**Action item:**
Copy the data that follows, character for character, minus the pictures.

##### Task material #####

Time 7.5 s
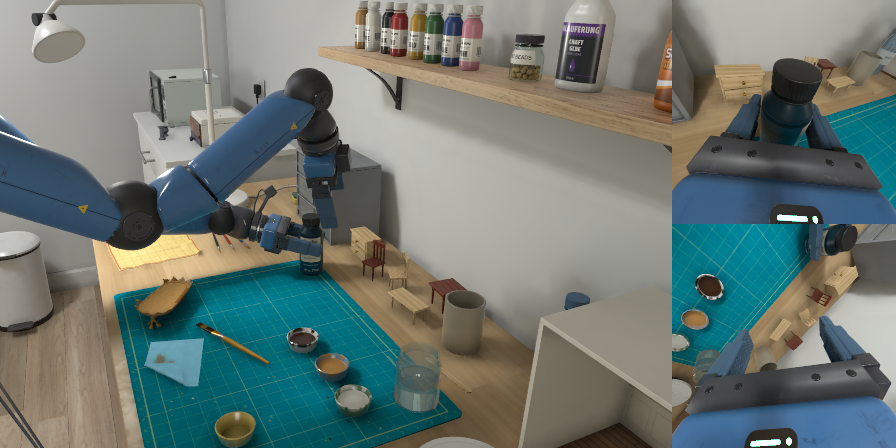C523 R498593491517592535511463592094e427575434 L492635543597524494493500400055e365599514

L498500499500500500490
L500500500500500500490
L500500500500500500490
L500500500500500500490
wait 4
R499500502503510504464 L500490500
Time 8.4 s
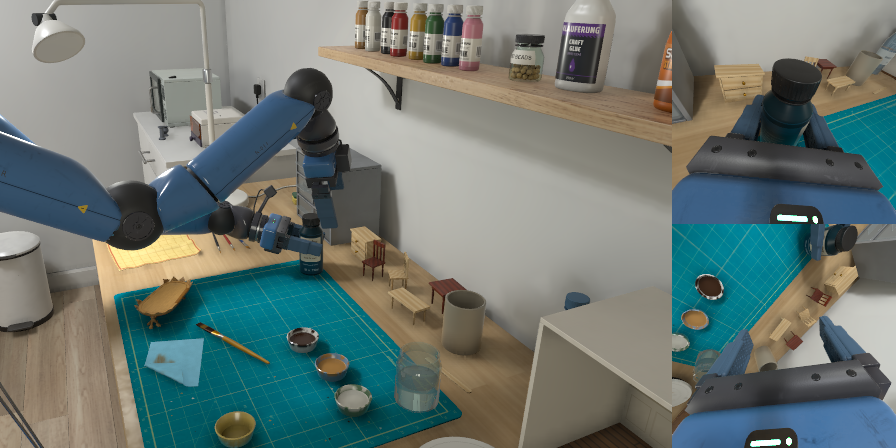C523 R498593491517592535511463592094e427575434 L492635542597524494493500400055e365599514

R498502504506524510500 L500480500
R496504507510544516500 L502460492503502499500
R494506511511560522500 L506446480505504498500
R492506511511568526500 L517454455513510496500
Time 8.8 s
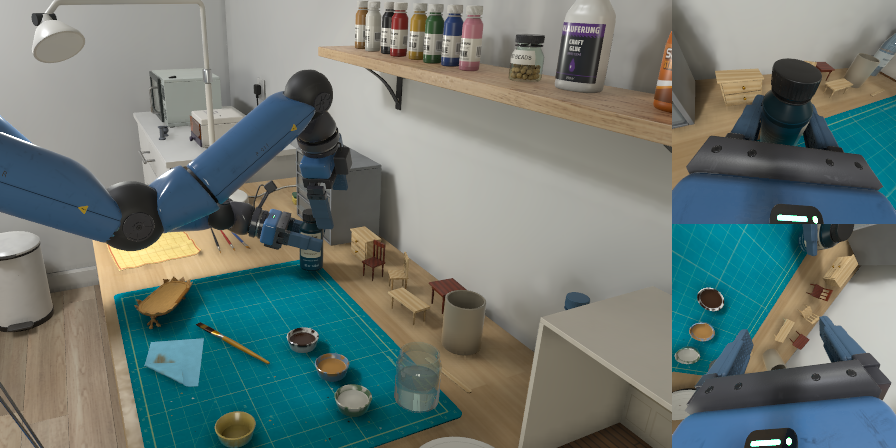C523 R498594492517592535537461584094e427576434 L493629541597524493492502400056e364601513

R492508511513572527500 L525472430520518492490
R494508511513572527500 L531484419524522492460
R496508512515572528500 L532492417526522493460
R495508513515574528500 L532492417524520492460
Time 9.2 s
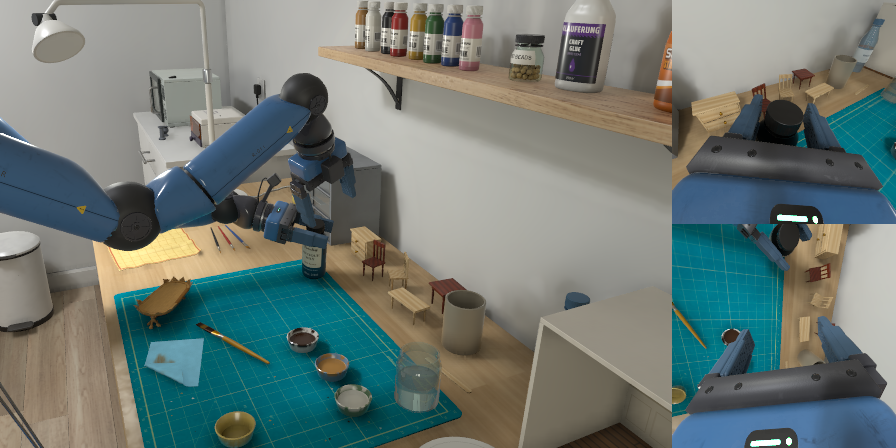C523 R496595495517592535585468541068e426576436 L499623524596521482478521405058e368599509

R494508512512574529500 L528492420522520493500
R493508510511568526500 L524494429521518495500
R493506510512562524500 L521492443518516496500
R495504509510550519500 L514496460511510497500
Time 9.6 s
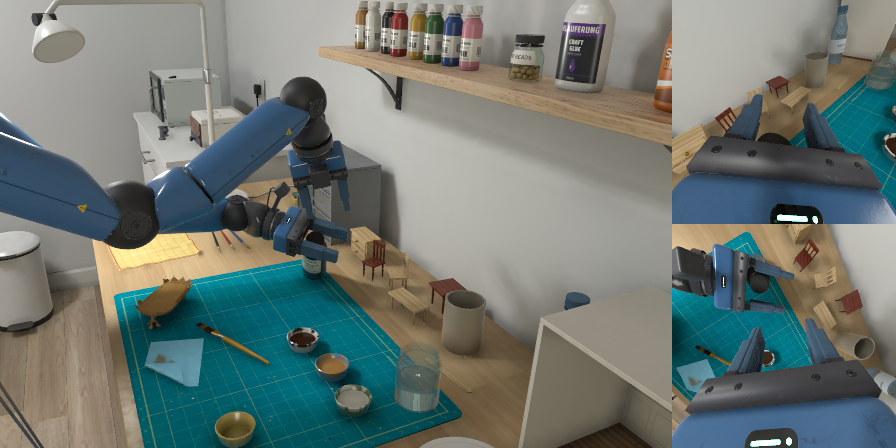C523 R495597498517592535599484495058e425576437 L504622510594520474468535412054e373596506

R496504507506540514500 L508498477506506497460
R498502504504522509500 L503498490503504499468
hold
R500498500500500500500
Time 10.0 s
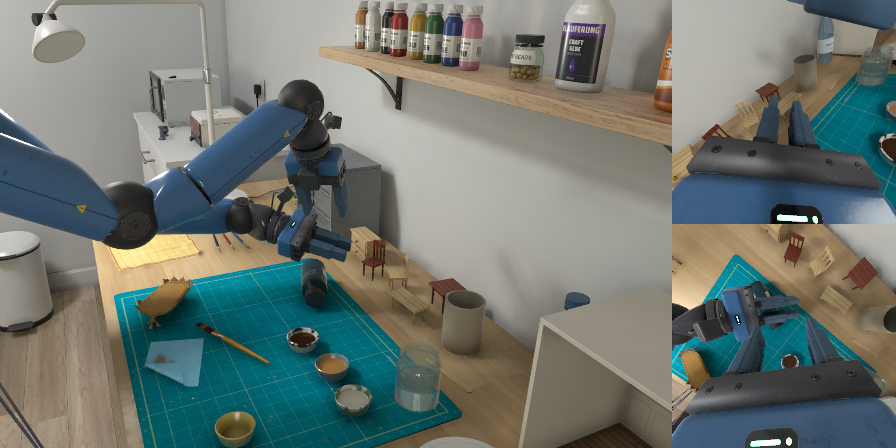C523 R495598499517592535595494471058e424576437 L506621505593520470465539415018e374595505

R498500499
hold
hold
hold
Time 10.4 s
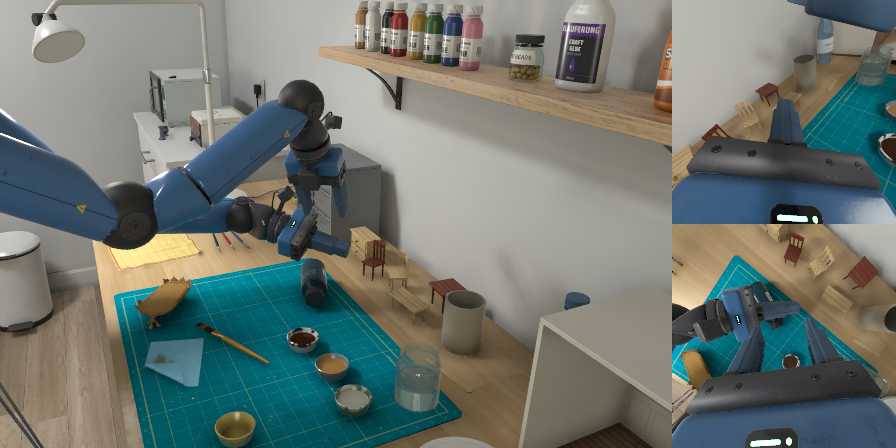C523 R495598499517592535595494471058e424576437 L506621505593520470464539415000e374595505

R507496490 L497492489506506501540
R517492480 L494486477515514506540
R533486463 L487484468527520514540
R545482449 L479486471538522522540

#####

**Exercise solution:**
Time 7.5 s
C523 R498593491517592535511463592094e427575434 L492635543597524494493500400055e365599514

L498500499500500500490
L500500500500500500490
L500500500500500500490
L500500500500500500490
wait 4
R499500502503510504464 L500490500
Time 8.4 s
C523 R498593491517592535511463592094e427575434 L492635542597524494493500400055e365599514

R498502504506524510500 L500480500
R496504507510544516500 L502460492503502499500
R494506511511560522500 L506446480505504498500
R492506511511568526500 L517454455513510496500
Time 8.8 s
C523 R498594492517592535537461584094e427576434 L493629541597524493492502400056e364601513

R492508511513572527500 L525472430520518492490
R494508511513572527500 L531484419524522492460
R496508512515572528500 L532492417526522493460
R495508513515574528500 L532492417524520492460
Time 9.2 s
C523 R496595495517592535585468541068e426576436 L499623524596521482478521405058e368599509

R494508512512574529500 L528492420522520493500
R493508510511568526500 L524494429521518495500
R493506510512562524500 L521492443518516496500
R495504509510550519500 L514496460511510497500
Time 9.6 s
C523 R495597498517592535599484495058e425576437 L504622510594520474468535412054e373596506

R496504507506540514500 L508498477506506497460
R498502504504522509500 L503498490503504499468
hold
R500498500500500500500
Time 10.0 s
C523 R495598499517592535595494471058e424576437 L506621505593520470465539415018e374595505

R498500499
hold
hold
hold
Time 10.4 s
C523 R495598499517592535595494471058e424576437 L506621505593520470464539415000e374595505

R507496490 L497492489506506501540
R517492480 L494486477515514506540
R533486463 L487484468527520514540
R545482449 L479486471538522522540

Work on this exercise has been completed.